The DATA Science Credential
Combining the “What” with the “Why” & “How”
The Data (Data-Acumen-Theory-Application) Science Credential in Economics helps Economics majors receive in-demand data skills, guided by theory, applied to economics.
We initiated the credential in 2021. We recognized employer demand for skills in data science and, in particular, the advantage of having that skill set along with an understanding of its application to the many economic challenges and questions that firms face every day. Fast forward three years to 2024, and our university now has a School of Data Science and Society (SDSS) that offers a BA and a BS degree in data science, and the College is offering a minor in data science. The economics department has made sure that our courses fulfill some of the requirements of those degrees. We have an Economic Analysis Concentration in the BS degree and several of our courses appear on the elective list for the minor.
We will continue to offer data science-related courses and applications and to bring in speakers from industry for the DATA Science seminar series. Students who complete the sequence of courses and attend four speaker events are encouraged to list the credential on their resumes. While the university does not indicate this type of credential on student transcripts, we have developed common language (see below) that can be used by our majors to signal the accomplishment.
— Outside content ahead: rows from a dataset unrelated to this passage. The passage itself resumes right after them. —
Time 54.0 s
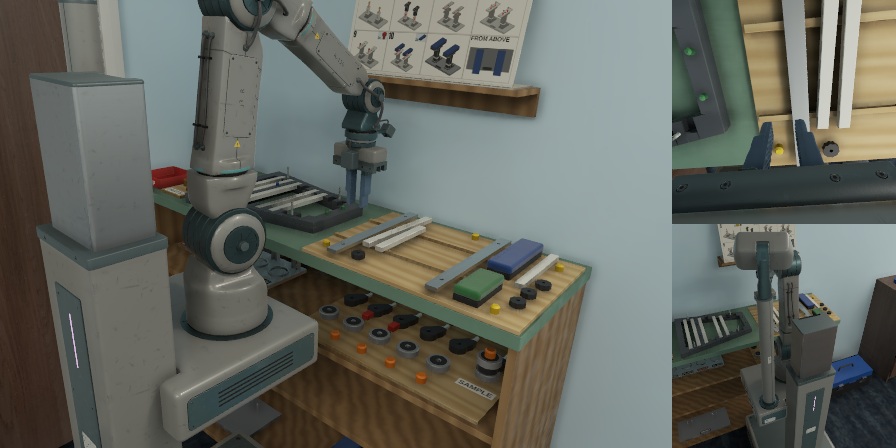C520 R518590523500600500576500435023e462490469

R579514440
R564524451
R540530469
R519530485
Also, given the many ways a student can acquire data science skills, the economics department will no longer recognize recipients of the credential in an end-of-year ceremony, but we can provide you with a certificate of completion at your request.
If you have any questions, please reach out to our Director of Undergraduate Studies.
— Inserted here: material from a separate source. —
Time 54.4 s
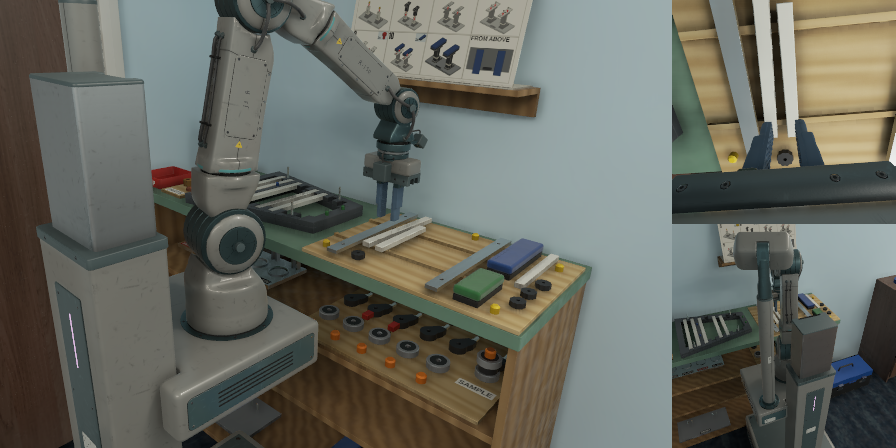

Completion of the credential requirements allows students to obtain:
Practical and Marketable Skills
Introduction to programming languages (e.g., R/Python) commonly used in applications of data
science, and practical data skills: collecting, scraping, cleaning, merging, processing, and visualizing
data, descriptive analysis, optimization, and supervised/unsupervised statistical learning.
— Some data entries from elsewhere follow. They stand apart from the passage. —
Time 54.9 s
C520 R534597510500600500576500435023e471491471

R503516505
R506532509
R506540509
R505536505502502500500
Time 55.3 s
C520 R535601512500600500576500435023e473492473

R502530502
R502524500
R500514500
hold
Synergy, Application, and Experience
Gain experience in combining these data skills with foundational knowledge of economics to frame
and solve economic questions using real data from finance, industry, government, health,
environment, among others.
Credential Requirements
The Credential requirements include completion of three courses and attendance at the Credential Speaker events.
- Three Courses*
- ECON 370: Economic Applications of Data Science
- ECON 470: Econometrics
- ECON 573: Big Data and Machine Learning
- or ECON 571: Advanced Econometrics
- or ECON 575: Applied Time Series Analyses and Forecasting
- Seminar Series: Attendance at seminars (minimum: 4) of invited speakers from industry to learn about the practice of data science and to provide opportunities for career networking.
- Speaker Series
- Spring 2024
- Fall 2023
- Spring 2023
- Fall 2022
- Spring 2022
- Fall 2021
- Speaker Series
- Data Science Competitions: Optional participation with a team of students in competitive challenges to explore and analyze a provided data set to answer important economic questions.
The credential is officially conferred to a student at the end of the semester in which all requirements are met.
On Résumé
We hope you will list this achievement on your resumé. For uniformity, the Economics Department would like all students to reference the DATA Science Credential in the same way on your resumés (since there is no formal university distinction for such credentials on the transcript). We suggest the following:
- Put the following citation under the “Education” section of resumé, indicating (expected) date of completion of requirements:
- DATA Science Credential in Economics (month year)
- For elaboration when necessary, use:
- The DATA Science Credential (Data|Acumen|Theory|Application) is implemented by the Economics Department at UNC Chapel Hill to provide experience in combining data skills (i.e., collecting, scraping, cleaning, merging, processing, and visualizing data, descriptive and econometric analysis, optimization, and supervised/unsupervised statistical learning) with foundational knowledge of economics to frame and solve economic questions using real data.